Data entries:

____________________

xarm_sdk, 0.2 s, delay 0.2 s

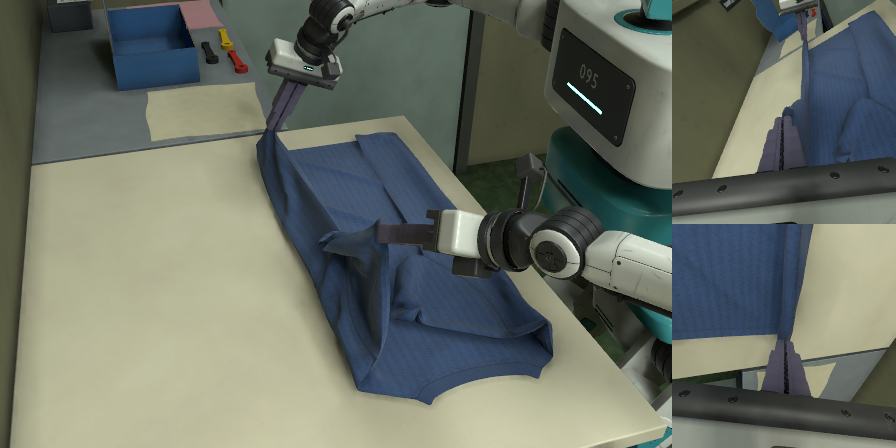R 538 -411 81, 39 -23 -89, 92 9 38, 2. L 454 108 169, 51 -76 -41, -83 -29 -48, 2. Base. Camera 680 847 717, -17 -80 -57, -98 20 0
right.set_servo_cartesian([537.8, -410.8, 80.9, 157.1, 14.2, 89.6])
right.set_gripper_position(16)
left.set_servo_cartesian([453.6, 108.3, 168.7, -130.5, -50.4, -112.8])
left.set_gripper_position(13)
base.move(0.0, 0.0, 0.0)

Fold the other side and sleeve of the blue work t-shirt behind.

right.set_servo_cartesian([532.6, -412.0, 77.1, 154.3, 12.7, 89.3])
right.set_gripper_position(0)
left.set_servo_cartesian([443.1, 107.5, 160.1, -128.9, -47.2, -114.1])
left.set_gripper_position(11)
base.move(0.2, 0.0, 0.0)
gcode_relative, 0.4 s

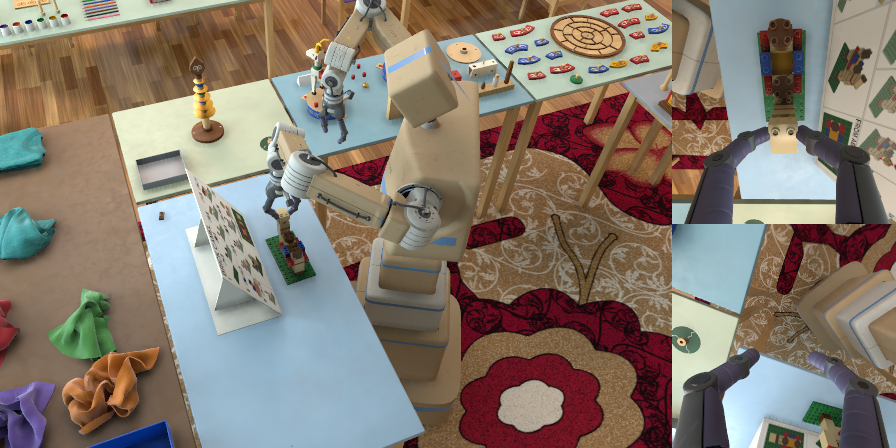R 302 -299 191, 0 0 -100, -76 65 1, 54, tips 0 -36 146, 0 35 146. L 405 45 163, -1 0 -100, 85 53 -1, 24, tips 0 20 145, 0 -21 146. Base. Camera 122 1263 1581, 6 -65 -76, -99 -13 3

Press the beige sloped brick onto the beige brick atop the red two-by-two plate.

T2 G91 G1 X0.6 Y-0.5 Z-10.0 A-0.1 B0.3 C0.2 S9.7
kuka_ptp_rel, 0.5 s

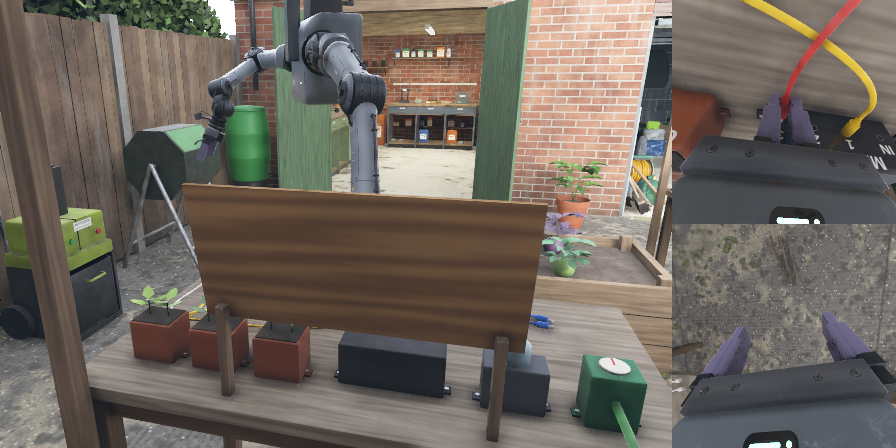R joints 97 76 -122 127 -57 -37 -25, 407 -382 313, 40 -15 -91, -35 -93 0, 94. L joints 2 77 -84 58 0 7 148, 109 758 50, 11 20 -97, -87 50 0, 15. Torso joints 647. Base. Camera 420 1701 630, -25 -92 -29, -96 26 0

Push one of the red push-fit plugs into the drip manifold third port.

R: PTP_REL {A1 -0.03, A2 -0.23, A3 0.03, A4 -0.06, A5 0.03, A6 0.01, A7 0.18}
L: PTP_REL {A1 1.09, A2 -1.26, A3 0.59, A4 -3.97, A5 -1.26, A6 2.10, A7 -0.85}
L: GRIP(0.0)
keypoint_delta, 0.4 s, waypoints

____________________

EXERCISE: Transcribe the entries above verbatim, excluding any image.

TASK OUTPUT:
xarm_sdk, 0.2 s, delay 0.2 s

R 538 -411 81, 39 -23 -89, 92 9 38, 2. L 454 108 169, 51 -76 -41, -83 -29 -48, 2. Base. Camera 680 847 717, -17 -80 -57, -98 20 0
right.set_servo_cartesian([537.8, -410.8, 80.9, 157.1, 14.2, 89.6])
right.set_gripper_position(16)
left.set_servo_cartesian([453.6, 108.3, 168.7, -130.5, -50.4, -112.8])
left.set_gripper_position(13)
base.move(0.0, 0.0, 0.0)

Fold the other side and sleeve of the blue work t-shirt behind.

right.set_servo_cartesian([532.6, -412.0, 77.1, 154.3, 12.7, 89.3])
right.set_gripper_position(0)
left.set_servo_cartesian([443.1, 107.5, 160.1, -128.9, -47.2, -114.1])
left.set_gripper_position(11)
base.move(0.2, 0.0, 0.0)
gcode_relative, 0.4 s

R 302 -299 191, 0 0 -100, -76 65 1, 54, tips 0 -36 146, 0 35 146. L 405 45 163, -1 0 -100, 85 53 -1, 24, tips 0 20 145, 0 -21 146. Base. Camera 122 1263 1581, 6 -65 -76, -99 -13 3

Press the beige sloped brick onto the beige brick atop the red two-by-two plate.

T2 G91 G1 X0.6 Y-0.5 Z-10.0 A-0.1 B0.3 C0.2 S9.7
kuka_ptp_rel, 0.5 s

R joints 97 76 -122 127 -57 -37 -25, 407 -382 313, 40 -15 -91, -35 -93 0, 94. L joints 2 77 -84 58 0 7 148, 109 758 50, 11 20 -97, -87 50 0, 15. Torso joints 647. Base. Camera 420 1701 630, -25 -92 -29, -96 26 0

Push one of the red push-fit plugs into the drip manifold third port.

R: PTP_REL {A1 -0.03, A2 -0.23, A3 0.03, A4 -0.06, A5 0.03, A6 0.01, A7 0.18}
L: PTP_REL {A1 1.09, A2 -1.26, A3 0.59, A4 -3.97, A5 -1.26, A6 2.10, A7 -0.85}
L: GRIP(0.0)
keypoint_delta, 0.4 s, waypoints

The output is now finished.